Professional Organizations & Activities
- Junior League of Eugene (President 2008-2009; President Elect 2007-2008; Sustainer 2009-present)
- Oregon State Bar Family Law Executive Committee – 2009-2012
- Public Defenders Services of Lane County Board Member – 2007-2018
- Lane County Bar Association Board Member – 2006-2009
- Family Law Committee, Lane County Bar Association – 2003-2004 Chair
- Program Committee, Lane County Bar Association – 2004-2006 Chair
- Roland K. Rodman American Inn of Court – Secretary – 2002-2008
- Oregon Trial Lawyers Association
- Oregon State Bar
- Lane County Bar Association
- Association of Family and Conciliation Courts
- Creswell Clubhouse Board Member, 2018-present
Hobbies and Interests
You will undoubtedly hear Jacy say that she doesn’t think her job is work because “if you love what you do, it is not actually work”. However, aside from the practice of law that consumes her, every minute not practicing law is spent with her children, a daughter and a son.
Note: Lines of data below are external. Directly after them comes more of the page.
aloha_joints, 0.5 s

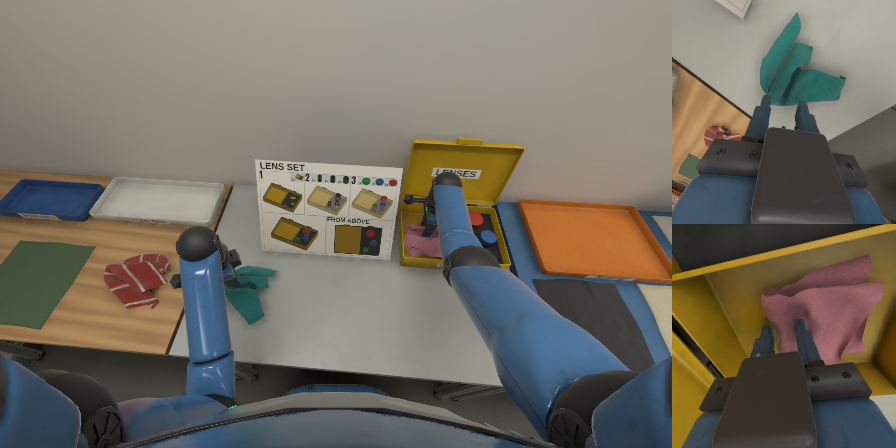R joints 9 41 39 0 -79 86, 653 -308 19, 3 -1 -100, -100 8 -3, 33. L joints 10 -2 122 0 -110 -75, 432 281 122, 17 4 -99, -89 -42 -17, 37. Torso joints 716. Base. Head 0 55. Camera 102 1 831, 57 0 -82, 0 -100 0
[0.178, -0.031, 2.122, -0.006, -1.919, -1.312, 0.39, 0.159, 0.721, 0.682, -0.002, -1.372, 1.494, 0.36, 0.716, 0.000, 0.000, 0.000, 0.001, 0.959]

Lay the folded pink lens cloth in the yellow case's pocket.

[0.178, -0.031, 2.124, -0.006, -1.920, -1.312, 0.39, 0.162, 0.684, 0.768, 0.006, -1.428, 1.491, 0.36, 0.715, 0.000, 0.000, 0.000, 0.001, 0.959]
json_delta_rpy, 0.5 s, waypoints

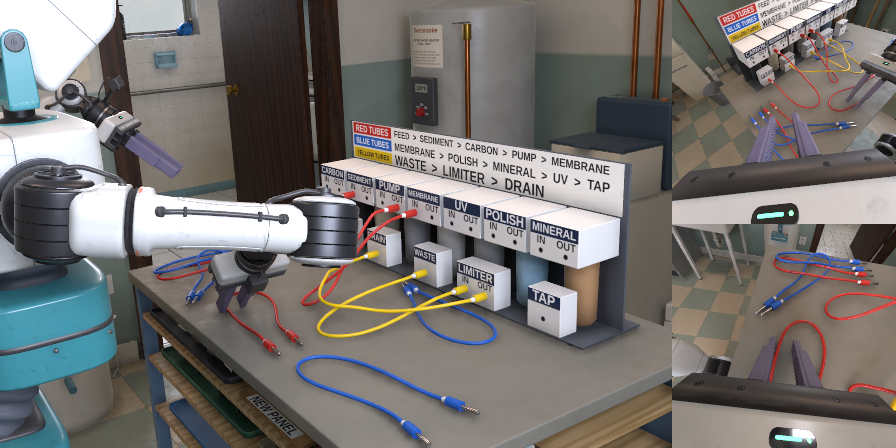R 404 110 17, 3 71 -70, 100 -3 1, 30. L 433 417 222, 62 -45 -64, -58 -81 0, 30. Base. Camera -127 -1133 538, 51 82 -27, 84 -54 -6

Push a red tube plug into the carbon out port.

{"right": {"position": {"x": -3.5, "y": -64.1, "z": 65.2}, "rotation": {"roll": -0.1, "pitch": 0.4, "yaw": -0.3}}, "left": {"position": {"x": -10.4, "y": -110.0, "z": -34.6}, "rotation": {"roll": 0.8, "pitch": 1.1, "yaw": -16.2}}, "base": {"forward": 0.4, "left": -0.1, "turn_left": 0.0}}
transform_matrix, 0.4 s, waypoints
Jacy enjoys teaching the kids to engage in gardening, canning, beekeeping (she has an apiary), hunting, fishing and farming. They have a small farm with Dexter cows, too many chickens, ducks, and turkeys to count, several barn cats, three farm dogs, and two house fish! They have an established apple, pear, cherry, and plum orchard planted by Jacy over 15 years ago as well as several varieties of established grapes.